Supreme Court Sides With Christian Cake Baker Against Gay Agenda

WASHINGTON - The U.S. Supreme Court today handed a victory to a Colorado Christian baker who refused, for religious reasons, to make a wedding cake for a gay couple. 

Gay couple David Mullins and Charlie Craig loses their targeted attack on Colorado cake maker Jack Philips.

The justices, in a 7-2 decision, said the Colorado Civil Rights Commission showed hostility toward religion when it found that baker Jack Phillips violated the state's anti-discrimination law by rebuffing gay couple David Mullins and Charlie Craig in 2012.  The state law bars businesses from refusing service based on race, sex, marital status or sexual orientation.

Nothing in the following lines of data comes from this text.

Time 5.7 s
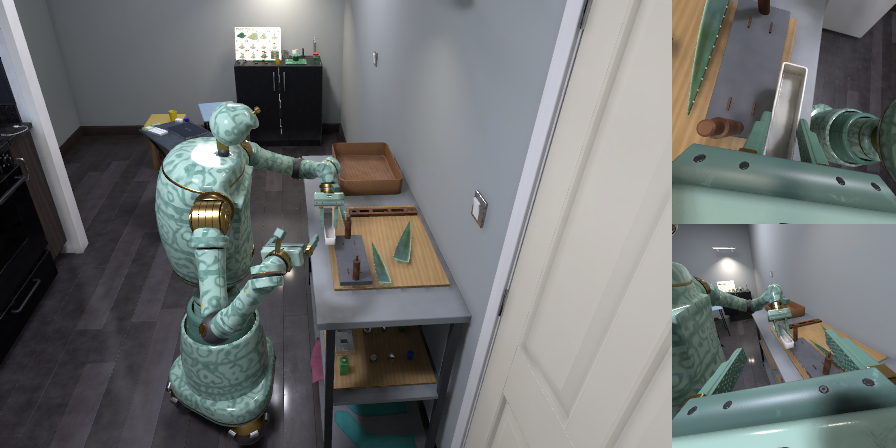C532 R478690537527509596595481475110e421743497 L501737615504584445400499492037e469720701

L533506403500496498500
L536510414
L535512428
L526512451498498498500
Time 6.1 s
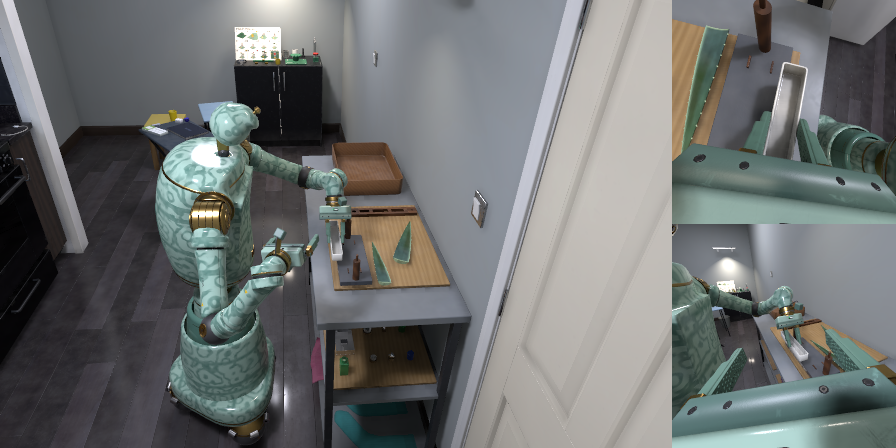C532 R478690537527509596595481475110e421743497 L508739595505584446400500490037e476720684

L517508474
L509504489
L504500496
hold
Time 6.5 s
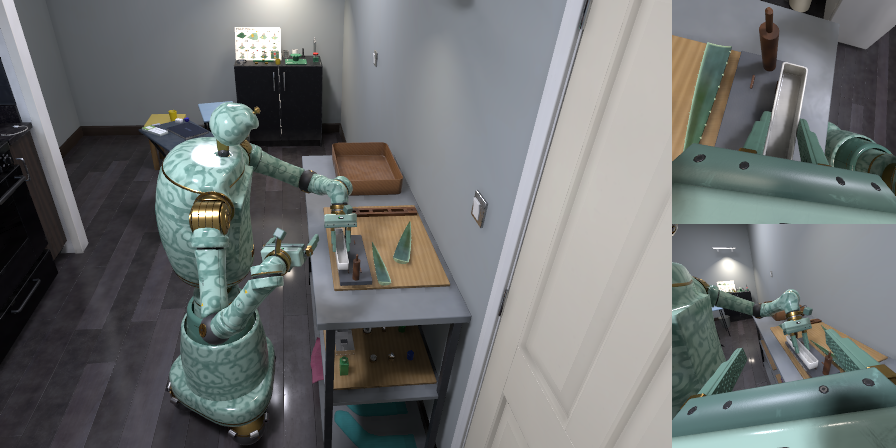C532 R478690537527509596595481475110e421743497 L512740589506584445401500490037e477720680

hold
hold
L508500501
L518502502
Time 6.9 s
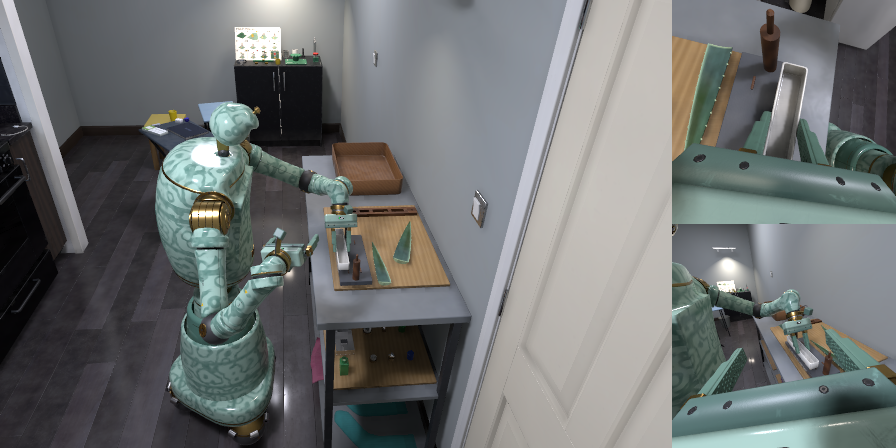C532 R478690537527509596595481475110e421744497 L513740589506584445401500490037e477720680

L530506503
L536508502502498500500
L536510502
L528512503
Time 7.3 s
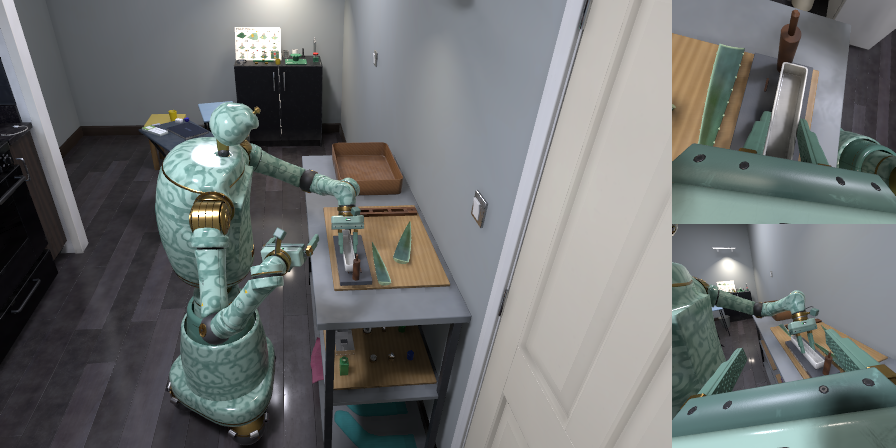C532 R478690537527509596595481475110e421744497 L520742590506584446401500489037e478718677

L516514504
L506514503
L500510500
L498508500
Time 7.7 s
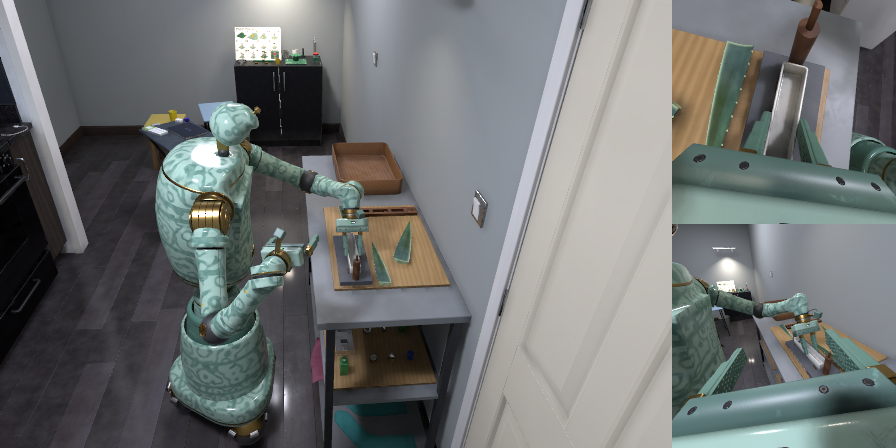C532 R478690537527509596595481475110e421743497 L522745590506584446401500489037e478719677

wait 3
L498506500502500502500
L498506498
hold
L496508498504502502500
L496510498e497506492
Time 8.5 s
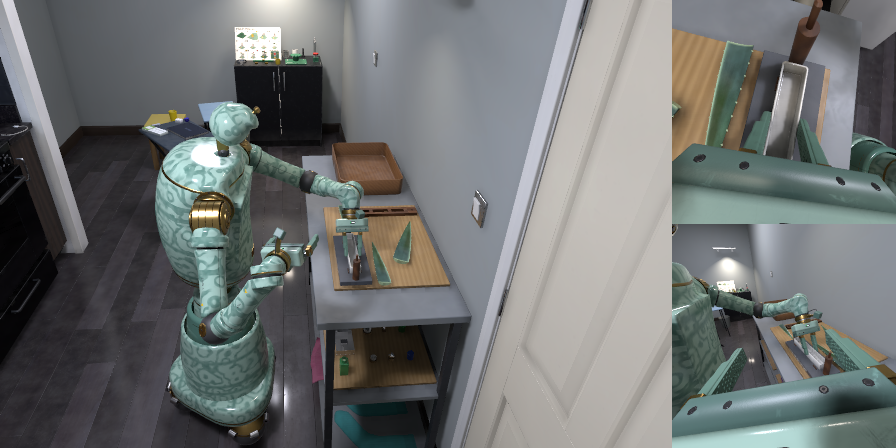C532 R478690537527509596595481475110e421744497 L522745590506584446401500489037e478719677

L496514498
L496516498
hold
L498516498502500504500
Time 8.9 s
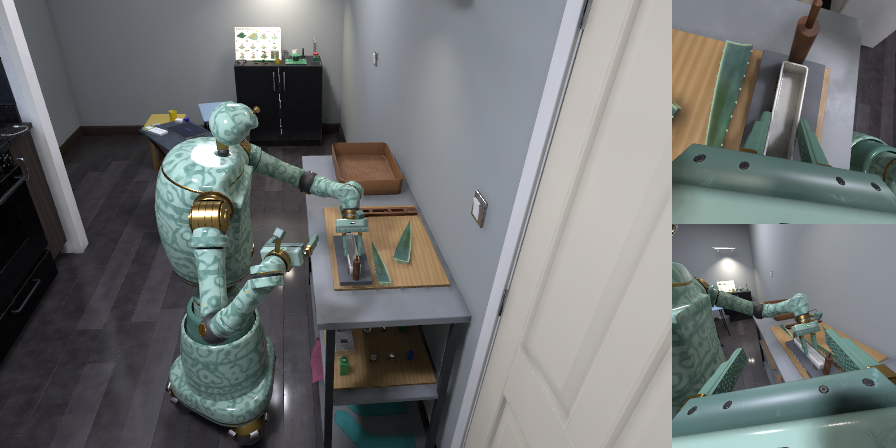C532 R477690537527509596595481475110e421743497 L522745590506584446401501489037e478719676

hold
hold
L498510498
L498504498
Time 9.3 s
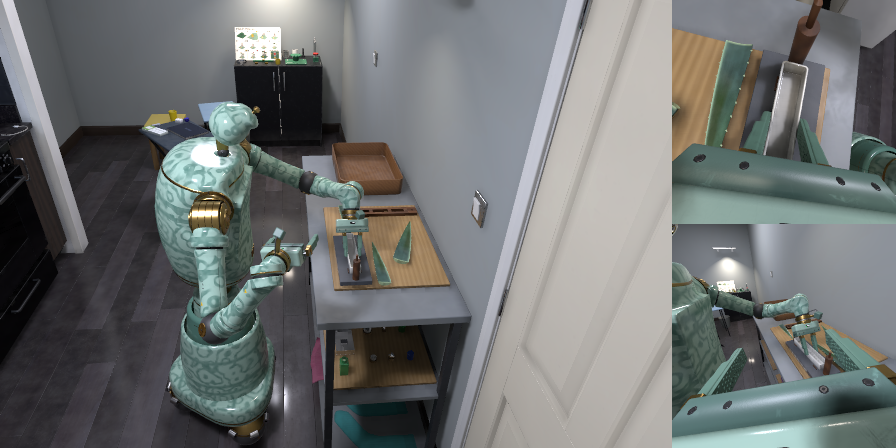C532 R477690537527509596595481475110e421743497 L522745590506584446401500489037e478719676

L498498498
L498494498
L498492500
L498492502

The Supreme Court ruling concluded that the commission violated Phillips' religious rights under the U.S. Constitution's First Amendment.

Two of the court's four liberals, Stephen Breyer and Elena Kagan, joined the five conservative justices in the ruling authored by Justice Anthony Kennedy, who also was the author of the landmark 2015 decision legalizing gay marriage nationwide.

"Government hostility toward people of faith has no place in our society, yet the state of Colorado was openly antagonistic toward Jack's religious beliefs about marriage. The court was right to condemn that," said lawyer Kristen Waggoner of the conservative Christian group Alliance Defending Freedom, which represents Phillips.

Gay rights advocates said the case is just one part of a bigger struggle seeking greater legal protections for gay, bisexual and transgender people, including in the workplace, even as they fight efforts by conservatives to undermine gains secured in recent years. 

Takeaways

There seems to be a deliberate inclination on the gay Left to turn their weddings into occasions to entrap Christian business owners.  Claiming that love is love, I don't believe God recognizes this form of "love."  This homosexual 'couple' could've gone to any other bakery in the state for a cake.  Instead they embarked on a mission to ruin Phillips and impoverish his family.  They failed.  Praise God.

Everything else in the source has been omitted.